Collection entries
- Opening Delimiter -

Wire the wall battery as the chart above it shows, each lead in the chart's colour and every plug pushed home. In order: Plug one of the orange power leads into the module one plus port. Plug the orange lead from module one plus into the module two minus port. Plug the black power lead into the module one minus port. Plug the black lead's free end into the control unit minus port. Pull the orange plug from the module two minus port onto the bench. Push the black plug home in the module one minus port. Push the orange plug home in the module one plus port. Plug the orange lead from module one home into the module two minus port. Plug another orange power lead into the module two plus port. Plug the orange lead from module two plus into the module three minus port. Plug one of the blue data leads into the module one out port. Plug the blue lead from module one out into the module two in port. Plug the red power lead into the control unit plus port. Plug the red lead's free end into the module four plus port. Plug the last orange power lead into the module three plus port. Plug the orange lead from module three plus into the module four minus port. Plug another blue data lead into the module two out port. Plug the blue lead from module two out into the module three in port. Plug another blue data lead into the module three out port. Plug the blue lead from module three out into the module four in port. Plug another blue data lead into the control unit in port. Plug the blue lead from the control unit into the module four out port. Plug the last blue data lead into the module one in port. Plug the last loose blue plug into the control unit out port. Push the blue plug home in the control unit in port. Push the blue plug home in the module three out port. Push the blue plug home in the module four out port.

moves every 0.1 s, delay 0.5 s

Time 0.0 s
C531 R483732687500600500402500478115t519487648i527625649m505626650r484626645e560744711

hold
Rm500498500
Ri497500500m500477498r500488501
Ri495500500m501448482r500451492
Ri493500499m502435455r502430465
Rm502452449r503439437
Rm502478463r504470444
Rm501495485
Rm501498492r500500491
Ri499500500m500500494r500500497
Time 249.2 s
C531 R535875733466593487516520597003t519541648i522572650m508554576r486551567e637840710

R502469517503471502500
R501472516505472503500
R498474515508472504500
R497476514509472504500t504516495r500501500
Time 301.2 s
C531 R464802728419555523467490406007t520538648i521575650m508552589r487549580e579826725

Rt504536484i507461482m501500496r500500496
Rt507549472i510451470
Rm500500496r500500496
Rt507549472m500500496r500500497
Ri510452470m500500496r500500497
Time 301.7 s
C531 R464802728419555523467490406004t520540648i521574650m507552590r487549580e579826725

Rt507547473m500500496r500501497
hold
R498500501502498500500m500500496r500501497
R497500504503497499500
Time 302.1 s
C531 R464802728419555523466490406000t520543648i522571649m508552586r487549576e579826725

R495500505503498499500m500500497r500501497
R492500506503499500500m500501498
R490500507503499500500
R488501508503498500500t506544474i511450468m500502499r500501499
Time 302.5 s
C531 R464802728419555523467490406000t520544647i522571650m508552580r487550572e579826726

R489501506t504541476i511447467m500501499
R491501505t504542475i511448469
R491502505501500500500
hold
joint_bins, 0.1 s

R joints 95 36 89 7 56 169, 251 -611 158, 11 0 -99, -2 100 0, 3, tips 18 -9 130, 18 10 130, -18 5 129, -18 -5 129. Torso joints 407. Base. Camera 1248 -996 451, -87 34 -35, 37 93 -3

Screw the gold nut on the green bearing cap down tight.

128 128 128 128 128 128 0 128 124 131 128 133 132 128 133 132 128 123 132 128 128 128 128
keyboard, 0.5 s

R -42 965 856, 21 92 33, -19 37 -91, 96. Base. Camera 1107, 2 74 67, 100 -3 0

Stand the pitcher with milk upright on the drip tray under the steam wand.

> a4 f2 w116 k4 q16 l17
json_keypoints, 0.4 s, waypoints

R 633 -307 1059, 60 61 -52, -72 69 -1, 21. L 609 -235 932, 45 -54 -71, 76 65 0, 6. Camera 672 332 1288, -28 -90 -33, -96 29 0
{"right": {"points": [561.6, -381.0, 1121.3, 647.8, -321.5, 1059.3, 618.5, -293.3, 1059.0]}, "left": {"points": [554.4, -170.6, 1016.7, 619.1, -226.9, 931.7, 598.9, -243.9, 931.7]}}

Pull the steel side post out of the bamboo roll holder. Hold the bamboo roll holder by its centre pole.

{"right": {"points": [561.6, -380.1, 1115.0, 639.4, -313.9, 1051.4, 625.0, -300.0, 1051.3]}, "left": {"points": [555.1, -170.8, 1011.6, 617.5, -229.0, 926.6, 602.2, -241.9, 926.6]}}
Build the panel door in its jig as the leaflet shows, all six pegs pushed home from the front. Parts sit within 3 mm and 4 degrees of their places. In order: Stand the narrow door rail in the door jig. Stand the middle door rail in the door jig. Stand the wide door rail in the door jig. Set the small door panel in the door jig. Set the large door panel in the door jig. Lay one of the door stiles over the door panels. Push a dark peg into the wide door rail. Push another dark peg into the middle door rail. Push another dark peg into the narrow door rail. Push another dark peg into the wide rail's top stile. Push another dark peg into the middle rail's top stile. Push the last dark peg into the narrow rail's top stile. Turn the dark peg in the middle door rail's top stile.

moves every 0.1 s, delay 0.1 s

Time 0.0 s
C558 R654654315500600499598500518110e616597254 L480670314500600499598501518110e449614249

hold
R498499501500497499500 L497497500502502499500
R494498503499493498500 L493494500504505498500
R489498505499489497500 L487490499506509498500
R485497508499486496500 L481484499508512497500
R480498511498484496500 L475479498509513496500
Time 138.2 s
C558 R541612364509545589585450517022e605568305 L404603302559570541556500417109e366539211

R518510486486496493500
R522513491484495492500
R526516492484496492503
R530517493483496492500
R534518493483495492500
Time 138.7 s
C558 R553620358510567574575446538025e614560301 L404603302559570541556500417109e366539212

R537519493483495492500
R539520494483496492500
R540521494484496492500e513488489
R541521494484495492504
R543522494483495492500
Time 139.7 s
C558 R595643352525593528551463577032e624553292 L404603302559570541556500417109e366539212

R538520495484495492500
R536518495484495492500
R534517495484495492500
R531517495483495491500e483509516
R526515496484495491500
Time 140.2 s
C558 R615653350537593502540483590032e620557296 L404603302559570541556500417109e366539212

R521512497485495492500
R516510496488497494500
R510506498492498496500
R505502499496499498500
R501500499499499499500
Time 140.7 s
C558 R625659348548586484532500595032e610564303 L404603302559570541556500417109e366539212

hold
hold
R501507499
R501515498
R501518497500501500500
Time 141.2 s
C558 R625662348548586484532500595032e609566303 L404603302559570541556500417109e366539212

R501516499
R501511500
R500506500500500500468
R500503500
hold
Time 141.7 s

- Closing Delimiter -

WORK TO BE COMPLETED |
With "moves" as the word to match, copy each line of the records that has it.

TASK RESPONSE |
moves every 0.1 s, delay 0.5 s
moves every 0.1 s, delay 0.1 s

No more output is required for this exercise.